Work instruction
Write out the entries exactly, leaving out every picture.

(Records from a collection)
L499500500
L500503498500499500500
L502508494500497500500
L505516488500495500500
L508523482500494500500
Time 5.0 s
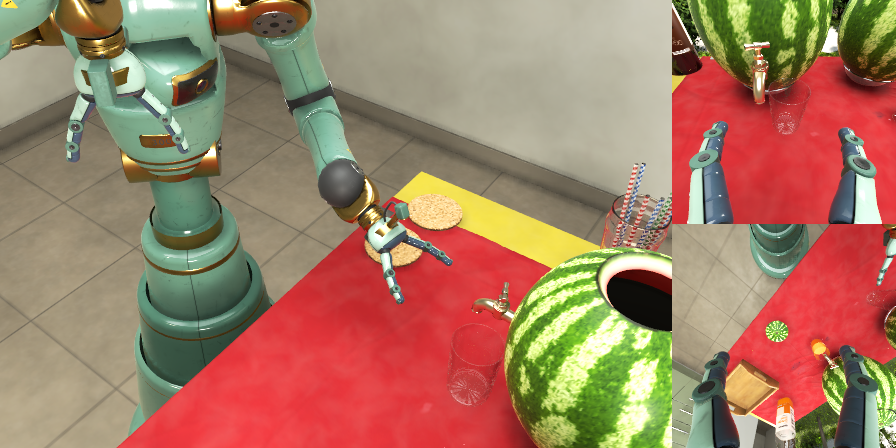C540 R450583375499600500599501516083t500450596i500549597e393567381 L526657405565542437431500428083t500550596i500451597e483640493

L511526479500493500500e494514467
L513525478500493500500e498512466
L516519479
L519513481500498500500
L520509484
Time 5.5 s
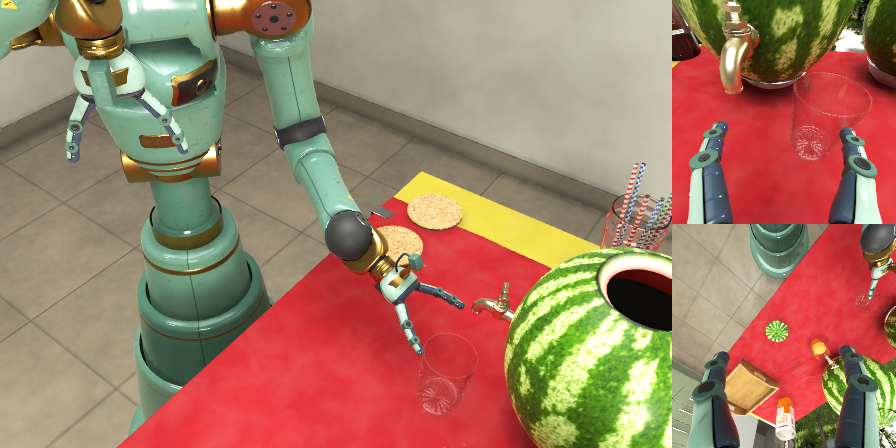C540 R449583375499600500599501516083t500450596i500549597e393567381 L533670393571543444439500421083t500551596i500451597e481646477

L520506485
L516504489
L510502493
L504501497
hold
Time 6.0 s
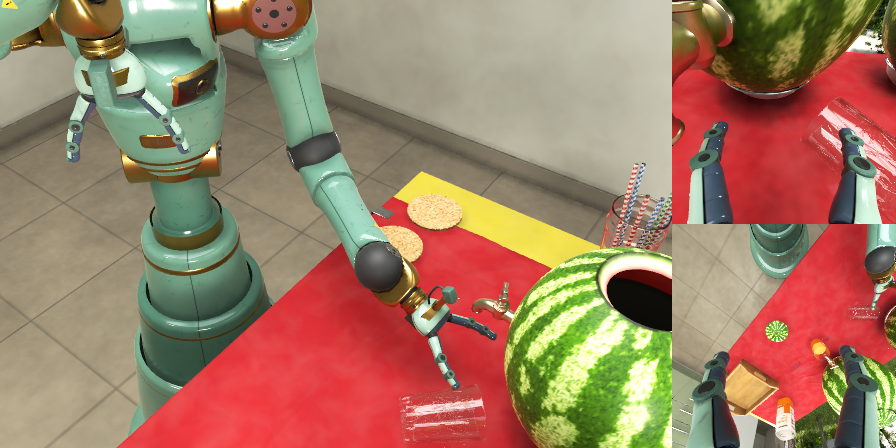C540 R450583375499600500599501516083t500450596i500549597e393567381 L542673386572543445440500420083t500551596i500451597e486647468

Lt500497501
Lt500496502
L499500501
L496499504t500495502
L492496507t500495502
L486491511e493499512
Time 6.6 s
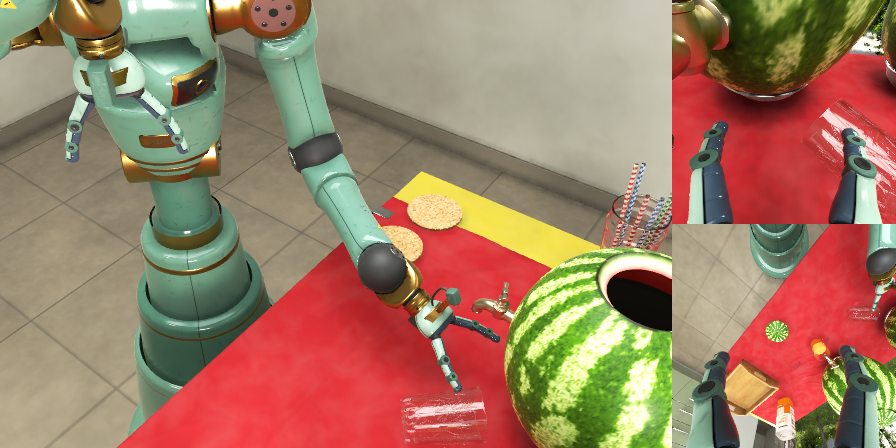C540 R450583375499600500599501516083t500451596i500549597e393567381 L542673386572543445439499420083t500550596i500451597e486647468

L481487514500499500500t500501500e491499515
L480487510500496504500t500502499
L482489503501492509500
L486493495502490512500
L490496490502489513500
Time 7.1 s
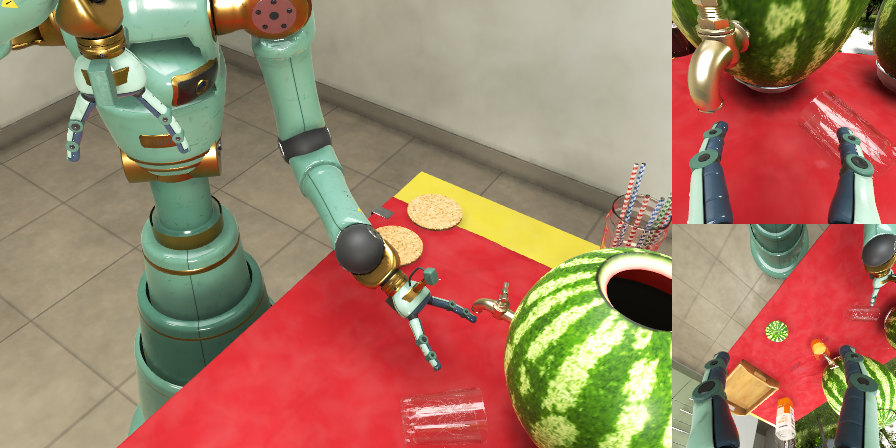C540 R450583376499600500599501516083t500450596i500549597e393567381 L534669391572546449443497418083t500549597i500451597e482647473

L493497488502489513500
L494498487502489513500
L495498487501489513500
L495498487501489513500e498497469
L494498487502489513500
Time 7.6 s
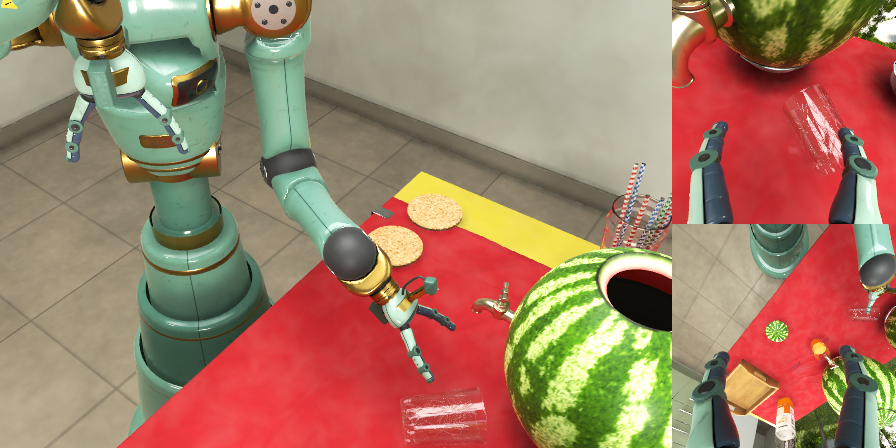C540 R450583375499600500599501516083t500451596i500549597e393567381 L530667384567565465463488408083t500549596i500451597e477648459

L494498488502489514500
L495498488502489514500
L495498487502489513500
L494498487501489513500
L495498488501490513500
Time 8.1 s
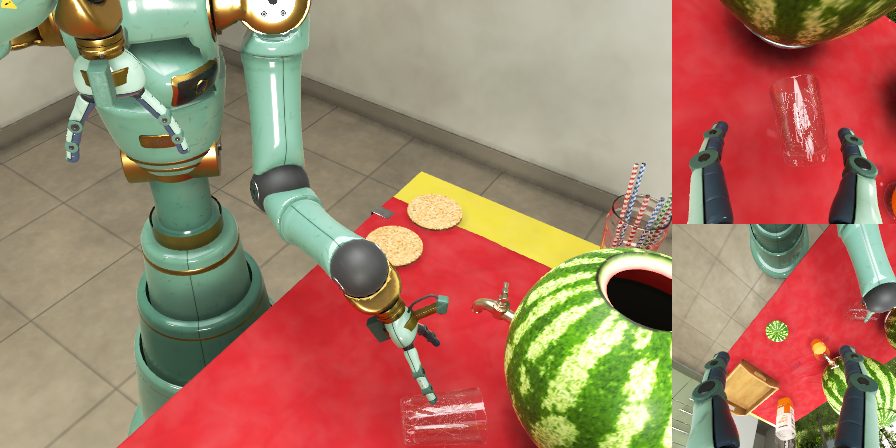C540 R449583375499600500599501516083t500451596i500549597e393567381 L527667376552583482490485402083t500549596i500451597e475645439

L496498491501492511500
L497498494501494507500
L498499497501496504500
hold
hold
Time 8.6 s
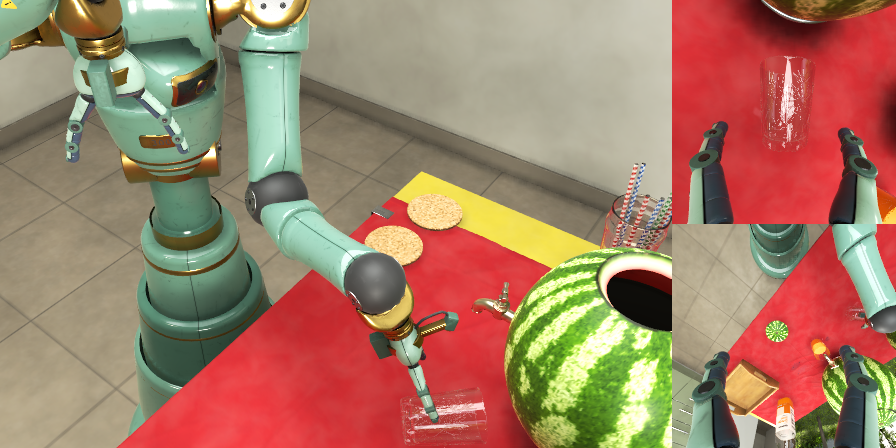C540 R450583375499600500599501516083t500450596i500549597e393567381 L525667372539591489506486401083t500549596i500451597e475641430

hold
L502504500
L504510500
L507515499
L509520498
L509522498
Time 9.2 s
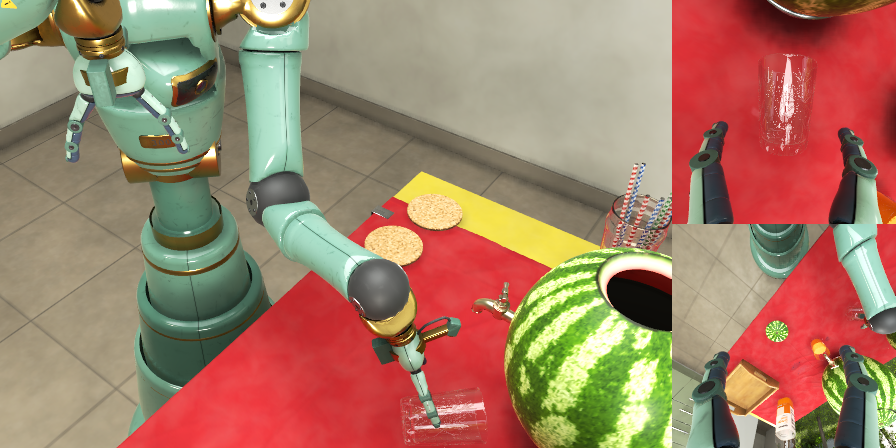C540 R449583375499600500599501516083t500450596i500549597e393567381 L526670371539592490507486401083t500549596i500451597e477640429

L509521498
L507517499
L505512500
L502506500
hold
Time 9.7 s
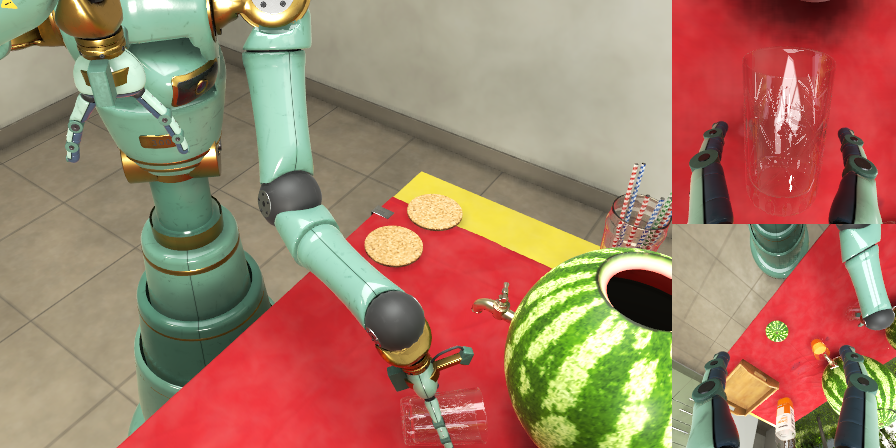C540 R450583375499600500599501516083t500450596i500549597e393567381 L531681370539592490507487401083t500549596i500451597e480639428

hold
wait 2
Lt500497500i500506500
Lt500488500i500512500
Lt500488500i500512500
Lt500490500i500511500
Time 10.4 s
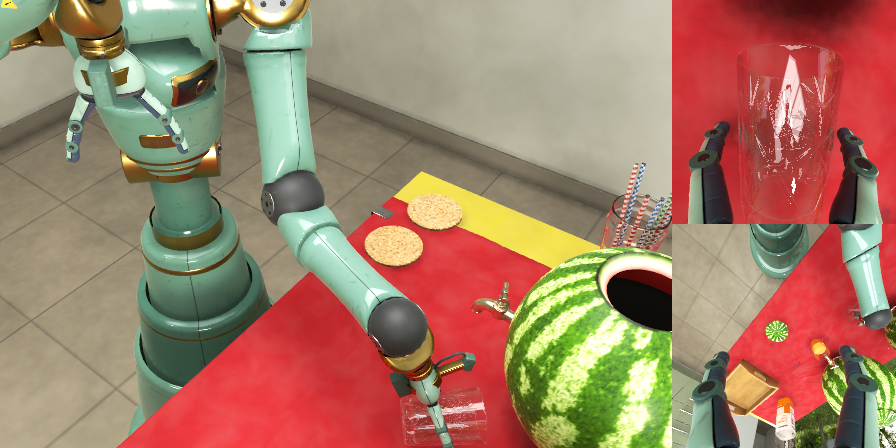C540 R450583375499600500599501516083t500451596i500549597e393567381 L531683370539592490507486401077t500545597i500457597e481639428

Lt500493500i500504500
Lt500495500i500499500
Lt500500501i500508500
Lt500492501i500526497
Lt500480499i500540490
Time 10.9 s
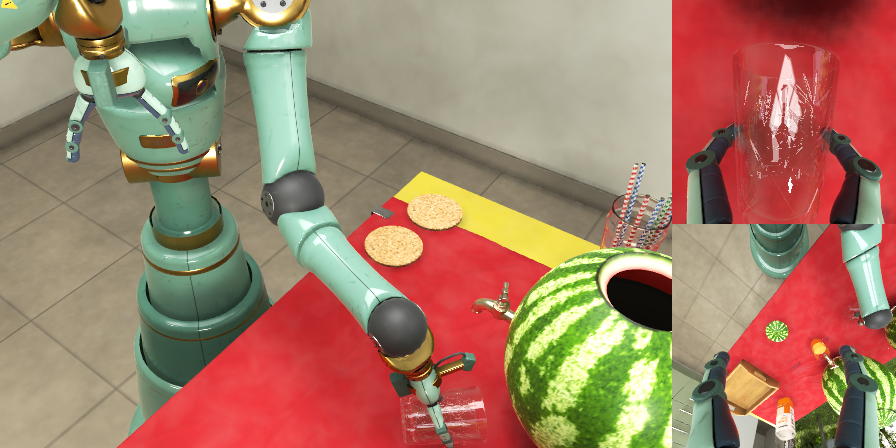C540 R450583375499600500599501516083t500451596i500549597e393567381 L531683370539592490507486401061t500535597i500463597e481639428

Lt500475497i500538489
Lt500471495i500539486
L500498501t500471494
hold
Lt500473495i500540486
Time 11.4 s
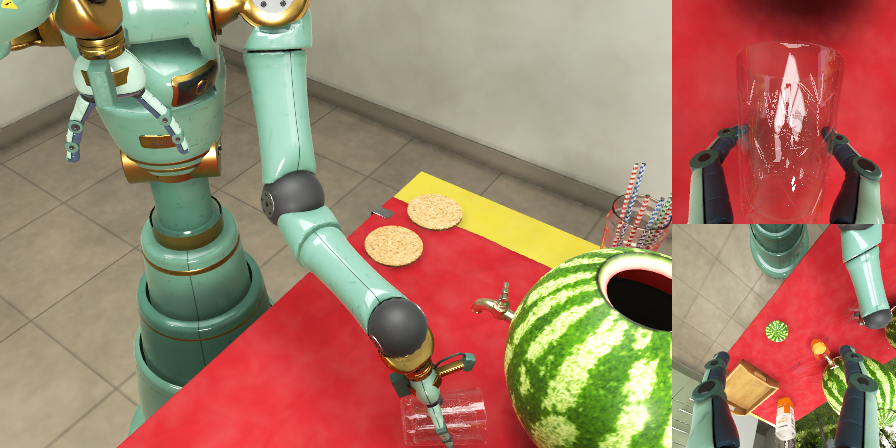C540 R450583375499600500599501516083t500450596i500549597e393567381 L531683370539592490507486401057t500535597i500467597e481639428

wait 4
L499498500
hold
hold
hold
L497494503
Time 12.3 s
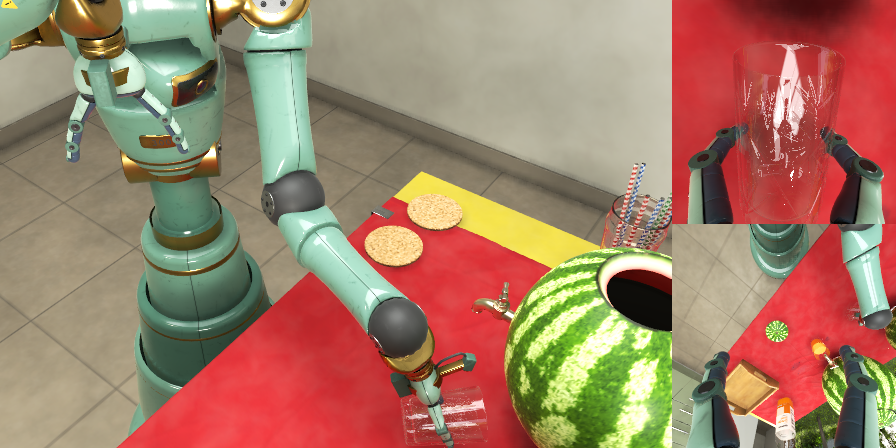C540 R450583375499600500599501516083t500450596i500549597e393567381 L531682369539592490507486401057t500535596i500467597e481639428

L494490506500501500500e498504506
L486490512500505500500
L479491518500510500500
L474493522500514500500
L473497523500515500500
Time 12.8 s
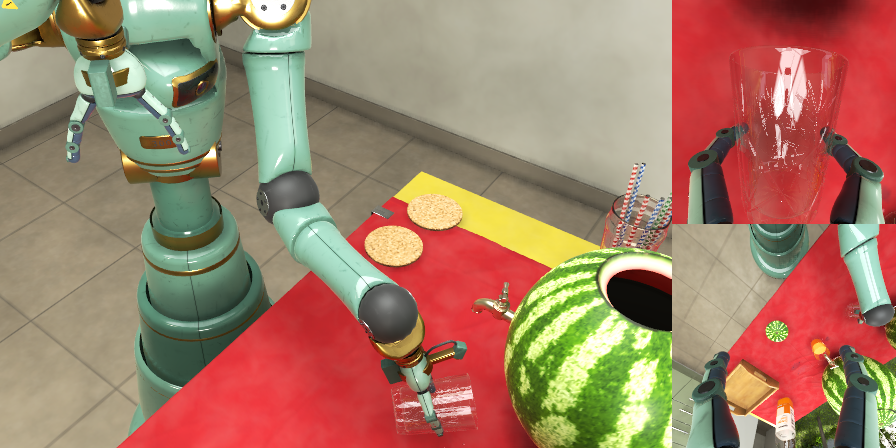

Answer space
L499500500
L500503498500499500500
L502508494500497500500
L505516488500495500500
L508523482500494500500
Time 5.0 s
C540 R450583375499600500599501516083t500450596i500549597e393567381 L526657405565542437431500428083t500550596i500451597e483640493

L511526479500493500500e494514467
L513525478500493500500e498512466
L516519479
L519513481500498500500
L520509484
Time 5.5 s
C540 R449583375499600500599501516083t500450596i500549597e393567381 L533670393571543444439500421083t500551596i500451597e481646477

L520506485
L516504489
L510502493
L504501497
hold
Time 6.0 s
C540 R450583375499600500599501516083t500450596i500549597e393567381 L542673386572543445440500420083t500551596i500451597e486647468

Lt500497501
Lt500496502
L499500501
L496499504t500495502
L492496507t500495502
L486491511e493499512
Time 6.6 s
C540 R450583375499600500599501516083t500451596i500549597e393567381 L542673386572543445439499420083t500550596i500451597e486647468

L481487514500499500500t500501500e491499515
L480487510500496504500t500502499
L482489503501492509500
L486493495502490512500
L490496490502489513500
Time 7.1 s
C540 R450583376499600500599501516083t500450596i500549597e393567381 L534669391572546449443497418083t500549597i500451597e482647473

L493497488502489513500
L494498487502489513500
L495498487501489513500
L495498487501489513500e498497469
L494498487502489513500
Time 7.6 s
C540 R450583375499600500599501516083t500451596i500549597e393567381 L530667384567565465463488408083t500549596i500451597e477648459

L494498488502489514500
L495498488502489514500
L495498487502489513500
L494498487501489513500
L495498488501490513500
Time 8.1 s
C540 R449583375499600500599501516083t500451596i500549597e393567381 L527667376552583482490485402083t500549596i500451597e475645439

L496498491501492511500
L497498494501494507500
L498499497501496504500
hold
hold
Time 8.6 s
C540 R450583375499600500599501516083t500450596i500549597e393567381 L525667372539591489506486401083t500549596i500451597e475641430

hold
L502504500
L504510500
L507515499
L509520498
L509522498
Time 9.2 s
C540 R449583375499600500599501516083t500450596i500549597e393567381 L526670371539592490507486401083t500549596i500451597e477640429

L509521498
L507517499
L505512500
L502506500
hold
Time 9.7 s
C540 R450583375499600500599501516083t500450596i500549597e393567381 L531681370539592490507487401083t500549596i500451597e480639428

hold
wait 2
Lt500497500i500506500
Lt500488500i500512500
Lt500488500i500512500
Lt500490500i500511500
Time 10.4 s
C540 R450583375499600500599501516083t500451596i500549597e393567381 L531683370539592490507486401077t500545597i500457597e481639428

Lt500493500i500504500
Lt500495500i500499500
Lt500500501i500508500
Lt500492501i500526497
Lt500480499i500540490
Time 10.9 s
C540 R450583375499600500599501516083t500451596i500549597e393567381 L531683370539592490507486401061t500535597i500463597e481639428

Lt500475497i500538489
Lt500471495i500539486
L500498501t500471494
hold
Lt500473495i500540486
Time 11.4 s
C540 R450583375499600500599501516083t500450596i500549597e393567381 L531683370539592490507486401057t500535597i500467597e481639428

wait 4
L499498500
hold
hold
hold
L497494503
Time 12.3 s
C540 R450583375499600500599501516083t500450596i500549597e393567381 L531682369539592490507486401057t500535596i500467597e481639428

L494490506500501500500e498504506
L486490512500505500500
L479491518500510500500
L474493522500514500500
L473497523500515500500
Time 12.8 s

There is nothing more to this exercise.